Agentic Marketing: Marketing designed for AI agents as the audience rather than (or in addition to) humans. Includes: llms.txt/llms-full.txt for agent readability, MCP servers for agent actions, structured data for agent extraction, and content framing optimized for how agents synthesize rather than how humans read.

Organic GEO vs Paid AI Placement: As of 2026, major AI platforms are integrating paid advertising alongside organic citations. Organic GEO = winning citations through content quality, entity authority, and technical signals. Paid AI placement = appearing in AI responses through advertising spend. These are distinct channels with different strategies. When a competitor appears in AI answers despite weak signals, paid placement is a plausible explanation.

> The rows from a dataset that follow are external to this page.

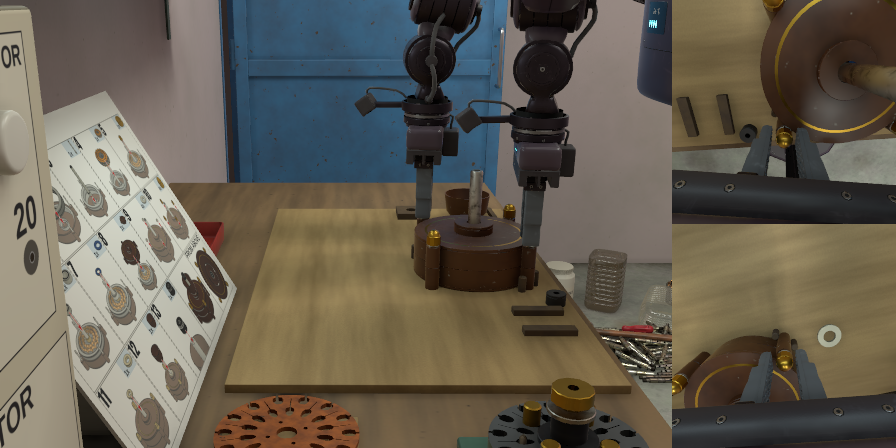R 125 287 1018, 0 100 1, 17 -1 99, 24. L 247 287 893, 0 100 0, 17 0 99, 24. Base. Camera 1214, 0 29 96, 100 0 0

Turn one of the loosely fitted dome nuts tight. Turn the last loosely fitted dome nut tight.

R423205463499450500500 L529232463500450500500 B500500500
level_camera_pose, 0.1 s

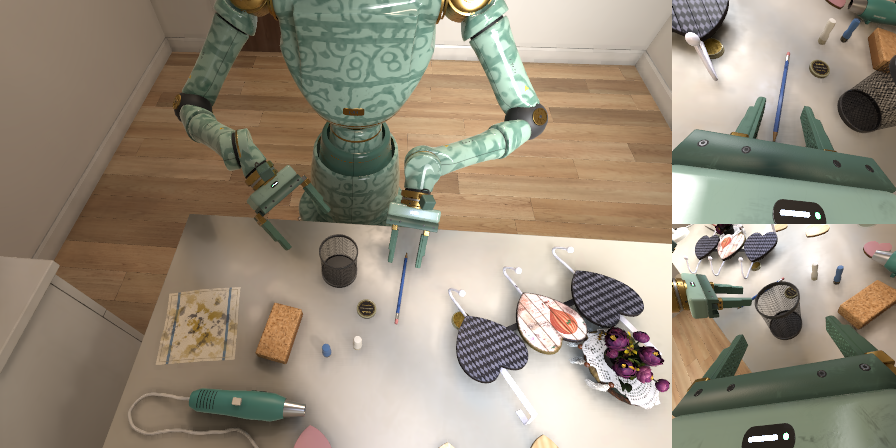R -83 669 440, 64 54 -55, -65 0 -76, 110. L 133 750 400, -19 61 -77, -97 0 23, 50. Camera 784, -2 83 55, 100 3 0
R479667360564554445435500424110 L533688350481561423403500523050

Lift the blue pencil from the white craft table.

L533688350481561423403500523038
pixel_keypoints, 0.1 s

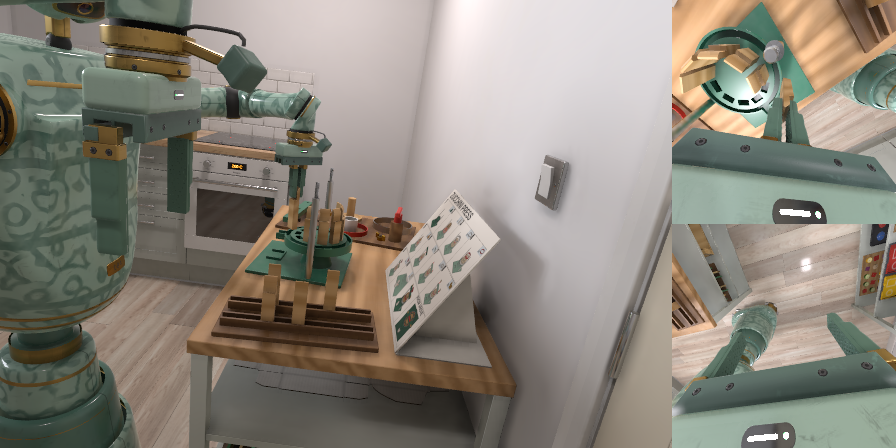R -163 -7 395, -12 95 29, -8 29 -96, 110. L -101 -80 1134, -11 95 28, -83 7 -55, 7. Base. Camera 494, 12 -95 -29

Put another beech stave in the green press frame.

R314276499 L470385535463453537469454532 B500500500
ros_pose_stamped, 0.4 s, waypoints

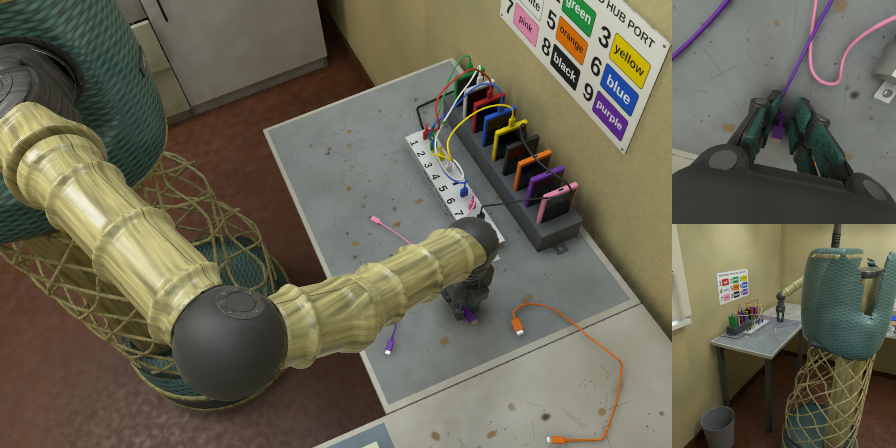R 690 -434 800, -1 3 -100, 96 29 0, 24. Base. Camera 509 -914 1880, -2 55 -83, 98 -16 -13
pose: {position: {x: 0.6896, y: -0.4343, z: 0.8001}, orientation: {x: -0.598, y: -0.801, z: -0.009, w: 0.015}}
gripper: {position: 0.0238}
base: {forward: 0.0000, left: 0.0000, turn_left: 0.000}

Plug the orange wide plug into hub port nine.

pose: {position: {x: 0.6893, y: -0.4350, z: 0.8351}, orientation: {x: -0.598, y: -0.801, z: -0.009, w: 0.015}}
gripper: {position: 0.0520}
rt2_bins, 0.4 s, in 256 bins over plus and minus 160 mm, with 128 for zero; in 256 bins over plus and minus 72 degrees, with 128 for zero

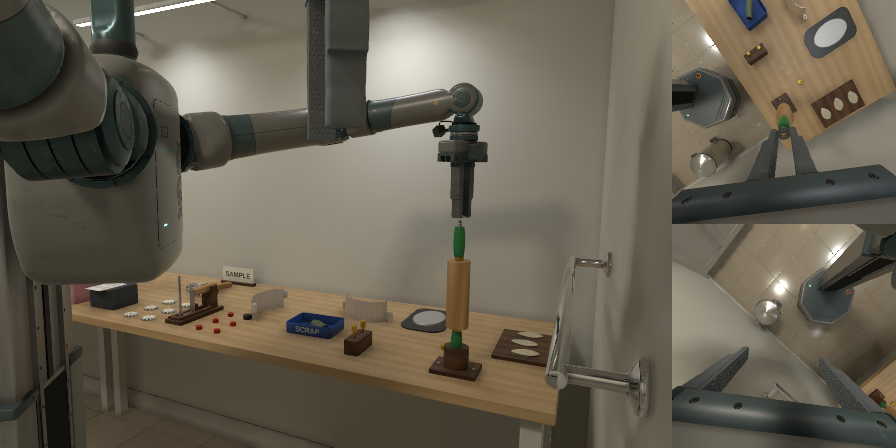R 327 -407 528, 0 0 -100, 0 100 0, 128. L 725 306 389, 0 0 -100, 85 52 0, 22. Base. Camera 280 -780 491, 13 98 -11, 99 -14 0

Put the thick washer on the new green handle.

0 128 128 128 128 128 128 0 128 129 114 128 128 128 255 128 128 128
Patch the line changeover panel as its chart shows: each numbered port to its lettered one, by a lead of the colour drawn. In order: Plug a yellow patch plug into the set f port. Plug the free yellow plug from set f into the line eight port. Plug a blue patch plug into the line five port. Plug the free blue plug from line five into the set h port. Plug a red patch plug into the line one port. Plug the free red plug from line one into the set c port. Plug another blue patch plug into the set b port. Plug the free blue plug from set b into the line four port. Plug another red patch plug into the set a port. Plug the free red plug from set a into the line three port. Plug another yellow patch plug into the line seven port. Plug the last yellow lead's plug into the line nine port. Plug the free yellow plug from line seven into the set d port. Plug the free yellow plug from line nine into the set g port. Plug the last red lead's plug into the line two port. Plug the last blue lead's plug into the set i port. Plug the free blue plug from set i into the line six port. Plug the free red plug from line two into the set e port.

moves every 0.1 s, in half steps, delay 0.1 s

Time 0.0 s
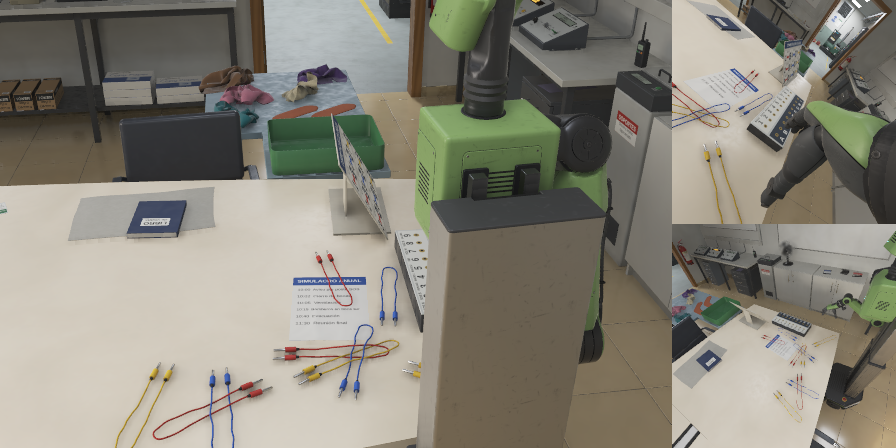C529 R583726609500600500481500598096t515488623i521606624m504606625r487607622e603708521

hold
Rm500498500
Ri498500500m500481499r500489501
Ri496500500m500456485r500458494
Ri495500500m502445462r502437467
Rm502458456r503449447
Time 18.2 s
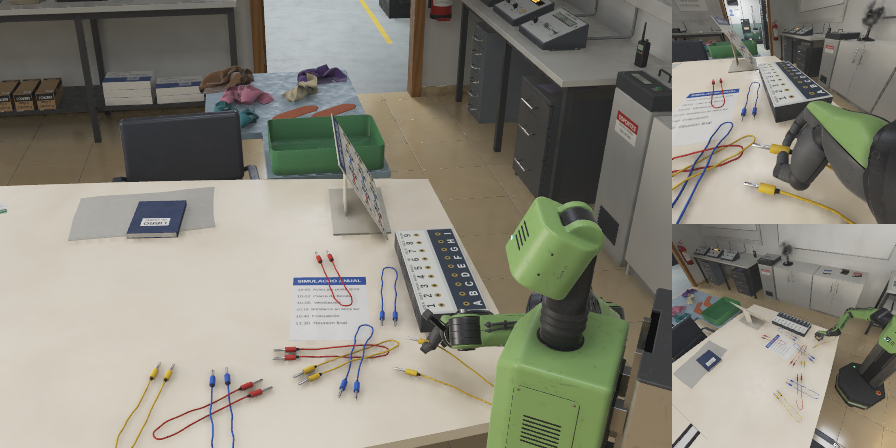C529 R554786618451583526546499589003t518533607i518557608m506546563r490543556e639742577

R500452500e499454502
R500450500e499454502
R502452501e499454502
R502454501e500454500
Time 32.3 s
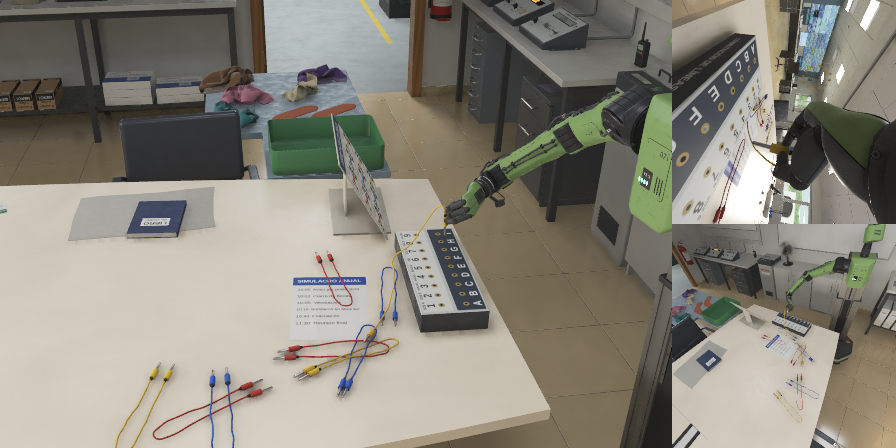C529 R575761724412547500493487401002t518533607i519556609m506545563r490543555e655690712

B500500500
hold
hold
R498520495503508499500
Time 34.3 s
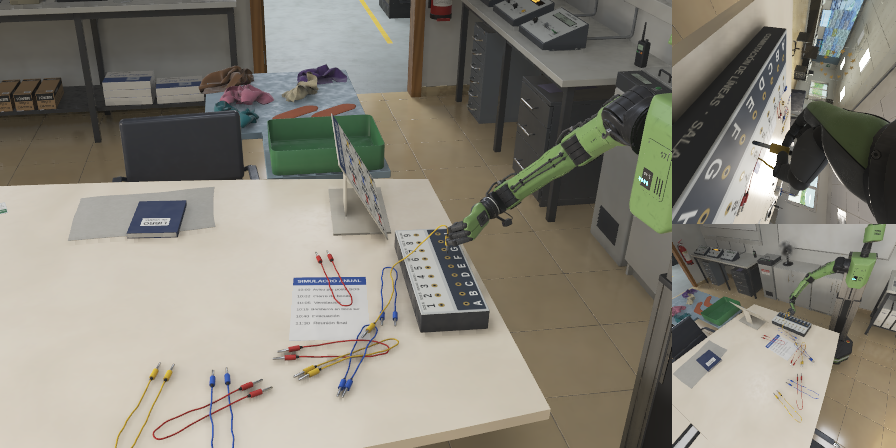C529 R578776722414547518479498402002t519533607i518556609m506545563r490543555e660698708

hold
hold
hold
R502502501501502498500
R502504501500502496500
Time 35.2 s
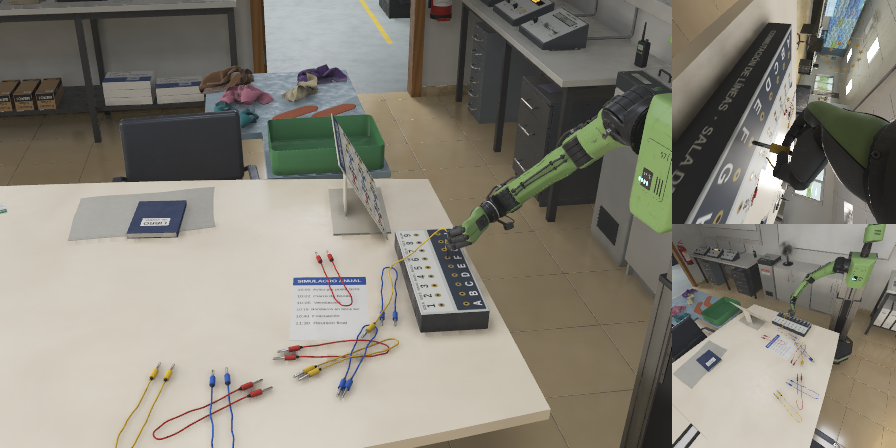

OAI-SearchBot vs GPTBot: Two distinct OpenAI crawlers with different purposes. OAI-SearchBot powers ChatGPT's real-time web search (Bing-indexed content). GPTBot trains OpenAI models (future training data). Blocking GPTBot does not prevent ChatGPT search from finding your content — blocking OAI-SearchBot does.

Perplexity Bot: Perplexity's crawler. Aggressive crawl frequency relative to other AI crawlers. Content indexed by PerplexityBot is available for real-time citation in Perplexity responses. Blocking it removes content from Perplexity's citation pool.

Factual Density: The ratio of specific, verifiable facts to total content volume. High factual density = more citeable content per chunk. AI systems prefer dense, specific content for citation over prose that describes rather than states.